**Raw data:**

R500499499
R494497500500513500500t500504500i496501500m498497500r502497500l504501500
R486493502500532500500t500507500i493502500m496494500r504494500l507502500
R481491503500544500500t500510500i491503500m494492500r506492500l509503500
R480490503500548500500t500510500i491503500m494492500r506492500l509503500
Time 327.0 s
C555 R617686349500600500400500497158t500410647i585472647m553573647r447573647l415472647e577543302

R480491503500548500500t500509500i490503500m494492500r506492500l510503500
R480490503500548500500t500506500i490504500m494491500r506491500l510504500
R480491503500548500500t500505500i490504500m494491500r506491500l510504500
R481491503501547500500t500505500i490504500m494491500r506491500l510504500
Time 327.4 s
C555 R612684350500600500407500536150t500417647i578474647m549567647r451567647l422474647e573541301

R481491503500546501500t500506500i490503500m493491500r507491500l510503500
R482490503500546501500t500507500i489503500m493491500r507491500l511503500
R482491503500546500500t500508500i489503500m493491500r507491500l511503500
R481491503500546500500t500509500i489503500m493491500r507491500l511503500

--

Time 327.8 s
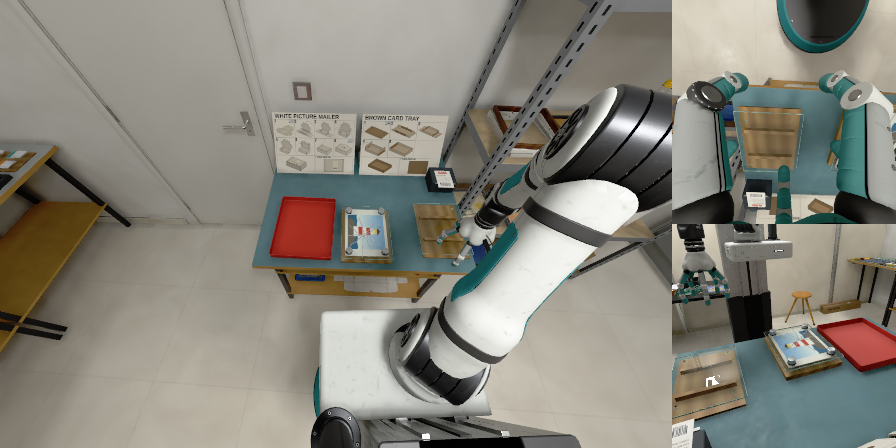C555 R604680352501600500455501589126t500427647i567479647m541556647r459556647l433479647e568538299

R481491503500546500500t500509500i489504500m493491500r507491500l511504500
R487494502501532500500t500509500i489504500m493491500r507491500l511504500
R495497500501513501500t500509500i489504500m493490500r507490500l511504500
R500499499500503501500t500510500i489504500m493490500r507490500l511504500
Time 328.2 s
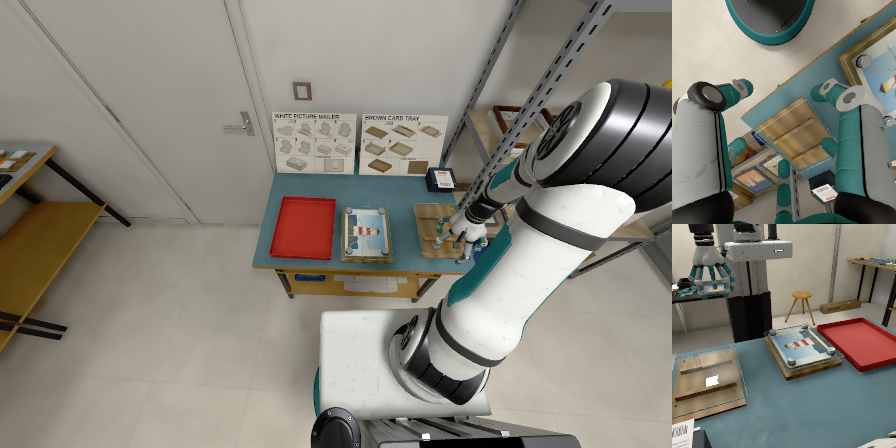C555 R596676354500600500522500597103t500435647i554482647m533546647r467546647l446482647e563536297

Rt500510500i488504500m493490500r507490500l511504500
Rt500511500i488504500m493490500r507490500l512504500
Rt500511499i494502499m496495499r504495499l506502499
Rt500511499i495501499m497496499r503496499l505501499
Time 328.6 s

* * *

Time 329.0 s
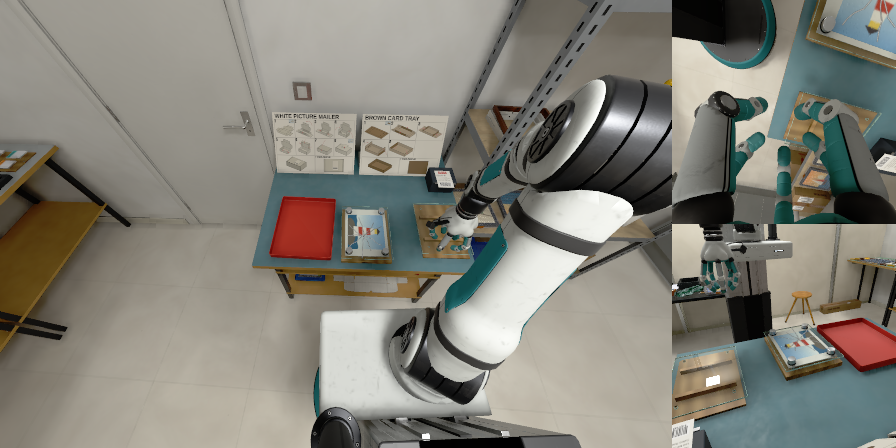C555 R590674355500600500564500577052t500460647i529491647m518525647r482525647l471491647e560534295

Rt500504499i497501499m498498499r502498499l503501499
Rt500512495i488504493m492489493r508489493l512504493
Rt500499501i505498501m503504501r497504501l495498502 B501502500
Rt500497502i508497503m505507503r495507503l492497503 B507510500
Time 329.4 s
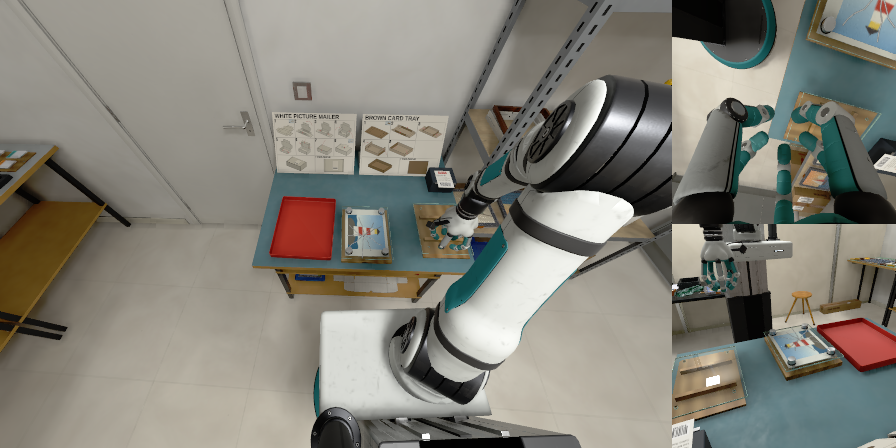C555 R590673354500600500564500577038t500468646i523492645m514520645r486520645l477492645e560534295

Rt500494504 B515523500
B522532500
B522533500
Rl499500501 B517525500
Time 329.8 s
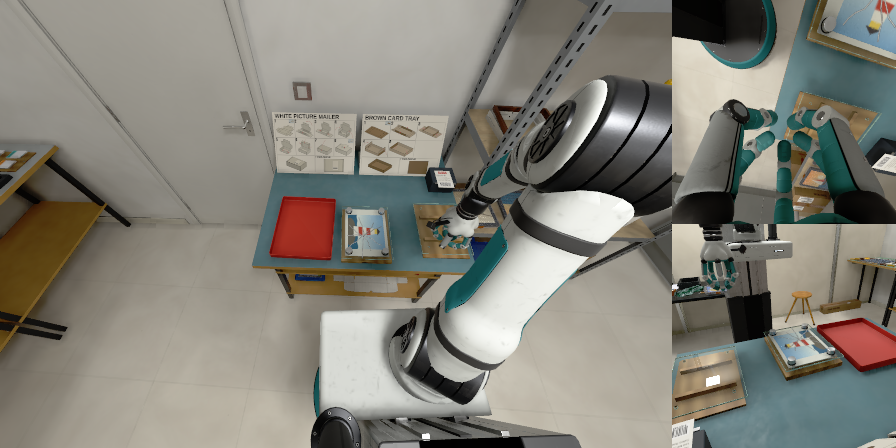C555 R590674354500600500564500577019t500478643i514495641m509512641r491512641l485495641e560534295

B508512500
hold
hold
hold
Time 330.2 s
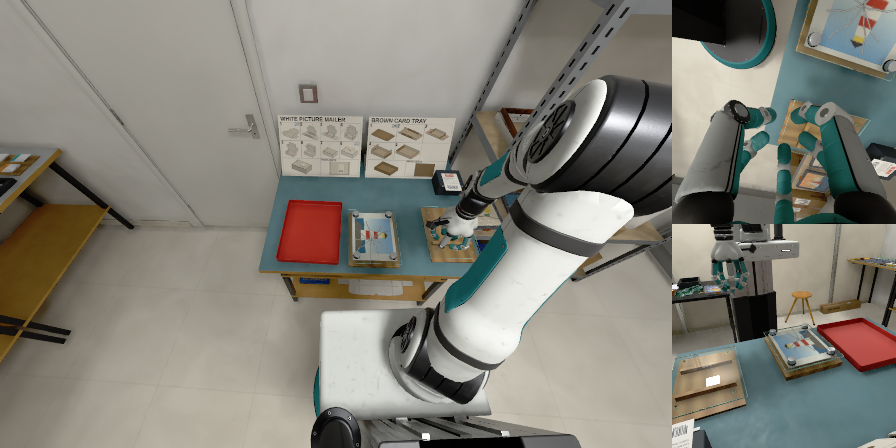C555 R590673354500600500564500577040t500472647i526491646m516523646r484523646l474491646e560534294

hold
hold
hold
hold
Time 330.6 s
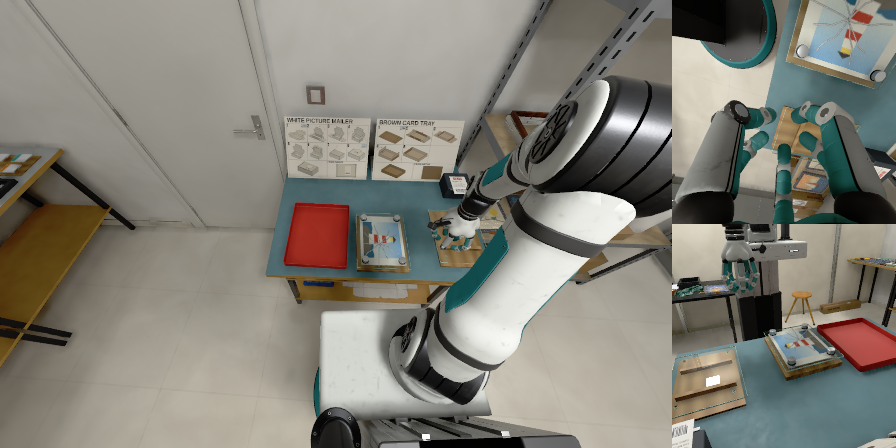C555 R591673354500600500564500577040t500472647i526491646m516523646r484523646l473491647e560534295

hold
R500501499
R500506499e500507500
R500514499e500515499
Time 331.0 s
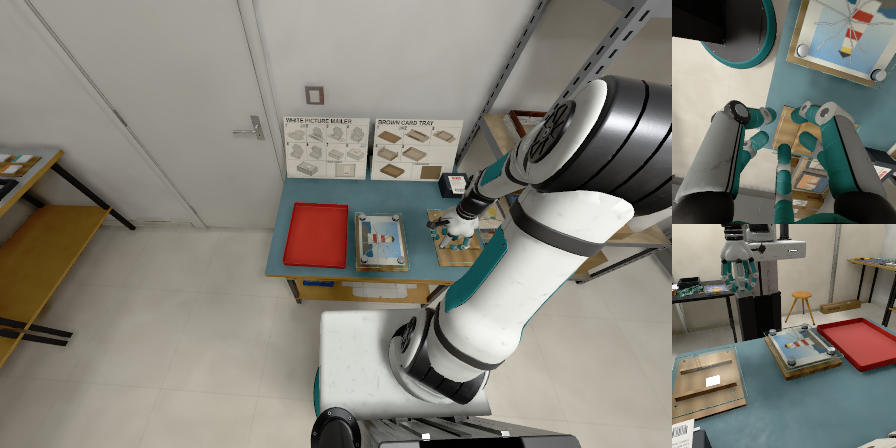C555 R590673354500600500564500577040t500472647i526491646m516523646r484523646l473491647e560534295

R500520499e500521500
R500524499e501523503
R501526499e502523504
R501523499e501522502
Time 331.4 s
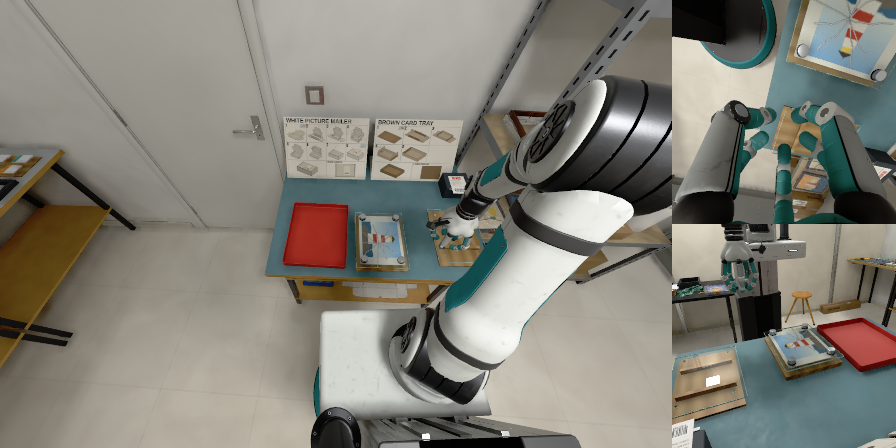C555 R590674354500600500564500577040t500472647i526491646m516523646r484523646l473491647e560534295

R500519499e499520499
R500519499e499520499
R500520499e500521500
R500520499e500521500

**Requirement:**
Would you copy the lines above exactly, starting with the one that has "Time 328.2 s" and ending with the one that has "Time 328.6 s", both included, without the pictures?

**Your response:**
Time 328.2 s
C555 R596676354500600500522500597103t500435647i554482647m533546647r467546647l446482647e563536297

Rt500510500i488504500m493490500r507490500l511504500
Rt500511500i488504500m493490500r507490500l512504500
Rt500511499i494502499m496495499r504495499l506502499
Rt500511499i495501499m497496499r503496499l505501499
Time 328.6 s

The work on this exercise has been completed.